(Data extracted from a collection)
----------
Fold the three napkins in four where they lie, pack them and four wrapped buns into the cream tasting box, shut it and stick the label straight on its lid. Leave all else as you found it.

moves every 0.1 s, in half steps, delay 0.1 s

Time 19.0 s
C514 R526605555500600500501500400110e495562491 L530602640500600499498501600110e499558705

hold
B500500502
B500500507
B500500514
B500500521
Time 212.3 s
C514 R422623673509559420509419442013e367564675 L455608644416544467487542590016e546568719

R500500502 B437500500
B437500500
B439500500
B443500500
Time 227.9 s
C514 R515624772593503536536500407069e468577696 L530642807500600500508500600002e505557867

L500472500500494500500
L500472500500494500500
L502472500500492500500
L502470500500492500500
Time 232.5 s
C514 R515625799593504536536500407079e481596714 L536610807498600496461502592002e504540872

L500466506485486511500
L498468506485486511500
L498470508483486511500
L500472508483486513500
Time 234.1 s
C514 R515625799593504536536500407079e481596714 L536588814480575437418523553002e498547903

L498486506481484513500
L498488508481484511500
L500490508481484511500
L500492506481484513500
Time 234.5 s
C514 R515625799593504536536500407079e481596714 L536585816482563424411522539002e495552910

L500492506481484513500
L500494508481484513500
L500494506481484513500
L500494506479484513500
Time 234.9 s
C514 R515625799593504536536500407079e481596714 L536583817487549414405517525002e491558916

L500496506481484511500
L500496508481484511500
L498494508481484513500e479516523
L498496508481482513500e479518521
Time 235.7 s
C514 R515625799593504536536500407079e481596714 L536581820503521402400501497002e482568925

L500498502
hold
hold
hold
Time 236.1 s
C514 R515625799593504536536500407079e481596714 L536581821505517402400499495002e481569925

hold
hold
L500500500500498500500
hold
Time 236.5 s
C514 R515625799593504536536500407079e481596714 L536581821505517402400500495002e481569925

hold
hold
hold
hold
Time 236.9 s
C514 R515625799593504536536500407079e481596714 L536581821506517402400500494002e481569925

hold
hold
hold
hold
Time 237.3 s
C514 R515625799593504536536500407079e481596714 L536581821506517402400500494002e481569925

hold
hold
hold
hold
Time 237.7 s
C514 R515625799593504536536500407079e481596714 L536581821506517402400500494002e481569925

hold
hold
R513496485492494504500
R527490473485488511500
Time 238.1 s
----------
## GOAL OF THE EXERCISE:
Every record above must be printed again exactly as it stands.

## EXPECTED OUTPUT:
Fold the three napkins in four where they lie, pack them and four wrapped buns into the cream tasting box, shut it and stick the label straight on its lid. Leave all else as you found it.

moves every 0.1 s, in half steps, delay 0.1 s

Time 19.0 s
C514 R526605555500600500501500400110e495562491 L530602640500600499498501600110e499558705

hold
B500500502
B500500507
B500500514
B500500521
Time 212.3 s
C514 R422623673509559420509419442013e367564675 L455608644416544467487542590016e546568719

R500500502 B437500500
B437500500
B439500500
B443500500
Time 227.9 s
C514 R515624772593503536536500407069e468577696 L530642807500600500508500600002e505557867

L500472500500494500500
L500472500500494500500
L502472500500492500500
L502470500500492500500
Time 232.5 s
C514 R515625799593504536536500407079e481596714 L536610807498600496461502592002e504540872

L500466506485486511500
L498468506485486511500
L498470508483486511500
L500472508483486513500
Time 234.1 s
C514 R515625799593504536536500407079e481596714 L536588814480575437418523553002e498547903

L498486506481484513500
L498488508481484511500
L500490508481484511500
L500492506481484513500
Time 234.5 s
C514 R515625799593504536536500407079e481596714 L536585816482563424411522539002e495552910

L500492506481484513500
L500494508481484513500
L500494506481484513500
L500494506479484513500
Time 234.9 s
C514 R515625799593504536536500407079e481596714 L536583817487549414405517525002e491558916

L500496506481484511500
L500496508481484511500
L498494508481484513500e479516523
L498496508481482513500e479518521
Time 235.7 s
C514 R515625799593504536536500407079e481596714 L536581820503521402400501497002e482568925

L500498502
hold
hold
hold
Time 236.1 s
C514 R515625799593504536536500407079e481596714 L536581821505517402400499495002e481569925

hold
hold
L500500500500498500500
hold
Time 236.5 s
C514 R515625799593504536536500407079e481596714 L536581821505517402400500495002e481569925

hold
hold
hold
hold
Time 236.9 s
C514 R515625799593504536536500407079e481596714 L536581821506517402400500494002e481569925

hold
hold
hold
hold
Time 237.3 s
C514 R515625799593504536536500407079e481596714 L536581821506517402400500494002e481569925

hold
hold
hold
hold
Time 237.7 s
C514 R515625799593504536536500407079e481596714 L536581821506517402400500494002e481569925

hold
hold
R513496485492494504500
R527490473485488511500
Time 238.1 s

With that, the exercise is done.